It fosters practice in “necessary compactness,” which has benefit in even larger, longer-winded pieces or genres.

It is the essence of the perfume before the alcohol is added.

Writing flash fiction is like emptying the 1,000 unassembled pieces from their jigsaw puzzle box onto your dining room table and only finding 100 of them, yet still being expected to put together a complete picture.

Flash fiction employs two media: words and pictures, the latter of which are provided by the symbolism substituted for the lack of letters.

It is the bud on the tree before spring allows it to open into a full leaf.

Occupancy of this flash fiction room by more than 1,000 words is considered unlawful-and genre-jumping.


The writer’s genre choice begins with the size and scope of his idea. Small ideas become the foundations of flash fiction pieces, for example, while large ones lend themselves to short stories and possibly novels. The former entail laser focuses, single aspects, themes, scenes, and conflicts, only vital dialogue, and a limited number of characters, ranging from one to three or so. The latter include multiple chapters, scenes, dialogue interactions, settings, subplots, and complexities.

A novel may illustrate the growth of its main character during his decade-long quest to find himself as a person and the obstacles which deter it. A flash fiction piece may only describe an isolated incident in the quest, but must stand on its own and not rely on anything other than what is included in it.

Every line should, if at all possible, reveal the character and advance the plot.


Because of the genre’s length, it can be considered a form comparable to the tip of an iceberg-that is, a single line may be employed to hint at what lies beneath a character’s or plot’s surface.

“When he was released from prison after serving his embezzlement charge… “, for instance, makes a significant statement about the protagonist’s morals and indicates to the reader that he must have had a shady, illegal past.


Latin for “in the middle of things,” it is a technique that applies to flash fiction. There is no space for long beginnings and character histories. Instead, the reader should be plunged into the piece at the moment of the inciting incident or at the crossroads where the plot is set in motion. Consider the following sentence.

Picking up the gun and glancing at the photograph of the girlfriend his business partner stole from him, Reginald jumped into his car and floored the gas pedal, destined for his house. The reader will surmise that there had been rivalry, betrayal, and disloyalty between the two. His actions and the object he holds equally indicate what his intention is.


The flash fiction genre mandates a single idea or emotion, since there is little space in which to develop more than one. However, the positive side to this seeming restriction is that the writer can deeply explore it. In the previous example, the probed concept may be revenge.


While flash fiction is not a memoir or autobiography, the writer should nevertheless not hesitate to probe his own deepest feelings, beliefs, philosophies, and emotions, and bare them on the page. Because of its condensed nature, a raw essence can be an asset. Forced to grab his reader’s attention from the first line, the author should do so with his deepest, darkest secrets or brightest, most hopeful dreams transferred to his character(s). The more significant they are to the writer, the more passionate they will appear to the reader. If he is unable to tap into such a place within himself, then he should invent, expand, and embellish. This is, after all, fiction.

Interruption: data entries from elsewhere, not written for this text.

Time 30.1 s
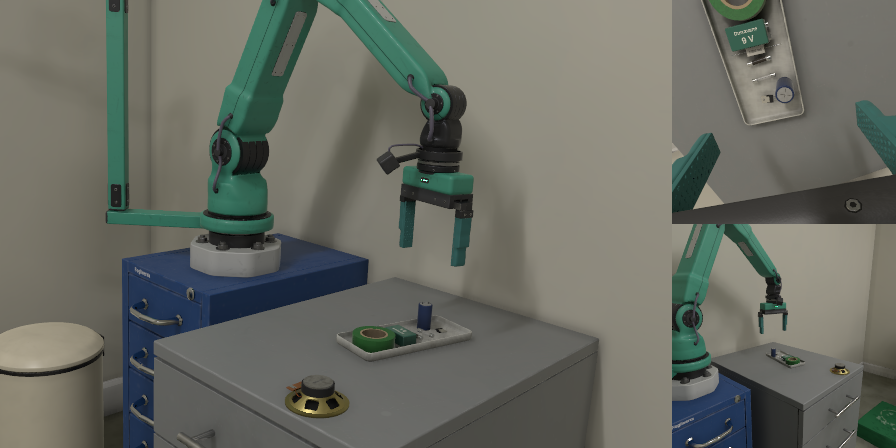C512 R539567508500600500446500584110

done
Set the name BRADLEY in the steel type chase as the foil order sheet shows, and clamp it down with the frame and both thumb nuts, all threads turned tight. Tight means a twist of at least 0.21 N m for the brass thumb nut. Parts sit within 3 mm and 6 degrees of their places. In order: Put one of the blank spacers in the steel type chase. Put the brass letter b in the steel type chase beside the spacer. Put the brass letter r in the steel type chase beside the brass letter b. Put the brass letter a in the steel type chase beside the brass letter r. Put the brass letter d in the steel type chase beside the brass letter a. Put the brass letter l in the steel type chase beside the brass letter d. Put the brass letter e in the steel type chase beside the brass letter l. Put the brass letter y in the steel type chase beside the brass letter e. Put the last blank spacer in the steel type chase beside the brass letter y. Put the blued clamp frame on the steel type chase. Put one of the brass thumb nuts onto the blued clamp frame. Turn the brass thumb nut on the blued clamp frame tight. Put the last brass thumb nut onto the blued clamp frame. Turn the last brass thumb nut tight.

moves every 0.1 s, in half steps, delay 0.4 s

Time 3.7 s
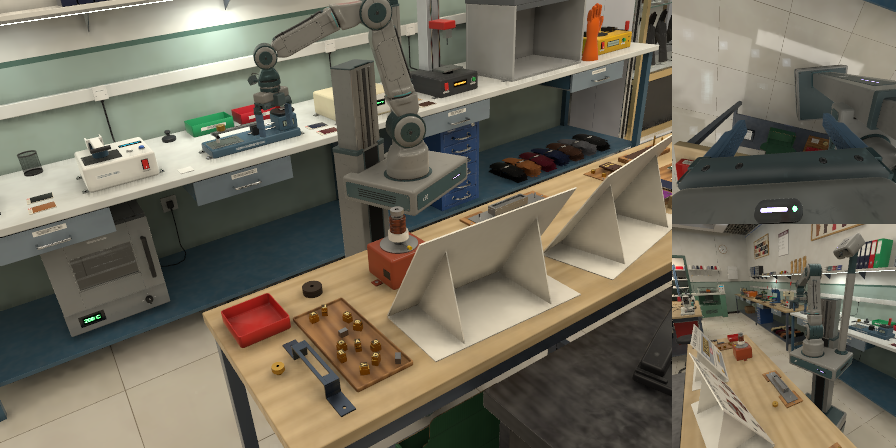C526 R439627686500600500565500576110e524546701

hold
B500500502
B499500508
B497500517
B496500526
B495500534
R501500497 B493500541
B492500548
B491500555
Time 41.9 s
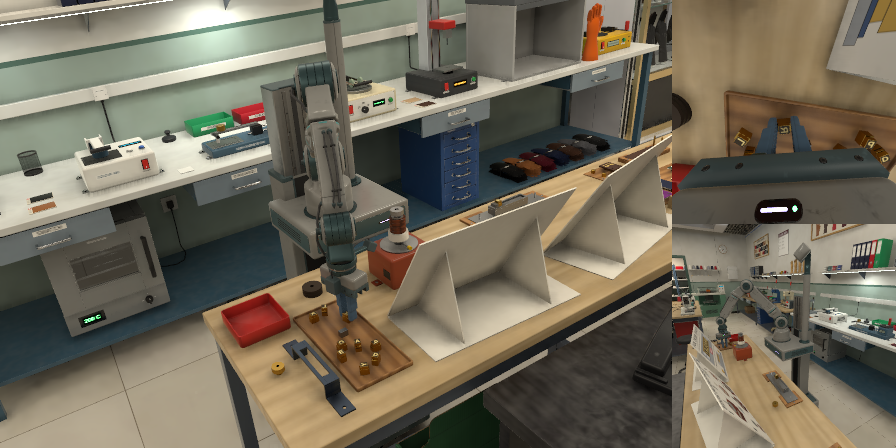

Although an author can only expect his readers to provide a short amount of attention as they devote their time to reading what he has written, nothing will matter more in their investment than a character or characters about whom they care. The more they immerse themselves in the experience, the realer they will become. The author needs to evoke their empathy, sympathy, understanding, and kindred spirit share of life journey commonality, giving them a glimpse of their own.


Flash fiction, because of its length, can only incorporate the essential characters, interactions, and acts that complete its tale. If the writer devises a plot that cannot be told in anything under 1,000 words, for instance, then he is not writing flash fiction.


“(Flash fiction) pieces still contain a bit of story movement, some kind of change from the beginning to the end… (A) bit of story change can be all that distinguishes a flash story from a vignette or slice of life piece,” according to Carly Berg in her book, “Writing Flash Fiction” (Magic Lantern Press, 2015, p. 1).

“… A story can come out of nowhere like a lightning bolt and leave the reader wondering what it actually was that hit him” she continues (ibid, p. 2).

The genre affords the budding writer an opportunity to quickly amass a collection of flash fiction stories, because they are short, require little time to pen, and result in initial experience.

“With so little space to tell a story,” she states (ibid, p. 3), “you soon hone your craft. Every word has to carry its weight or be cut. Word flab bores readers in any type of writing, so writing flash fiction is excellent training in sharp, concise writing.”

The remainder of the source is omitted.